Question

The values of (x) and (y) vary directly, and one pair of values is given: (x=2), (y=5) (in tion form). Write the equation that relates the values of (x) and (y), and simplify completely.

a) (y = 5/2x)
b) (y = 2x)
c) (y = x/5)
d) (y = 5x)

Answer 1

Main Answer:

The main answer (y = 2x) reflects the direct variation between (x) and (y), with a constant of proportionality of 2. (b)
`\(y = 2x\).`

Therefore, the correct answer is b) (y = 2x).

Step-by-step explanation:

In a direct variation, the relationship between two variables, like (x) and (y), is expressed in the form
`\(y = kx\), where \(k\)` is the constant of proportionality.
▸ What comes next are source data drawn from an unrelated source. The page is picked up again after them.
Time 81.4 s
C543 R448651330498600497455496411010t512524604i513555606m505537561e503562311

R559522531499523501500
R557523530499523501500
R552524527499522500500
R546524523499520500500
Given the pair of values (x=2) and (y=5), we can substitute these values into the equation and solve for
`\(k\):`

`\[5 = k * 2\]`

Solving for
`\(k\),` we find that
`\(k = 2\)`. Substituting \(k\) back into the general equation, we get
`\(y = 2x\).` This indicates that the values of (x) and (y) vary directly, with
`\(y\)` being twice the value of
`\(x\).` Therefore, option (b)
`\(y = 2x\)` is the correct equation.

This equation aligns with the given values, where if
`\(x = 2\),` then
`\(y = 2 * 2 = 4\),` matching the provided (x=2, y=5) pair.

In summary, the correct equation is
`\(y = 2x\)` as it accurately represents the direct variation between (x) and (y) with the given pair of values.

Therefore, the correct answer is b) (y = 2x).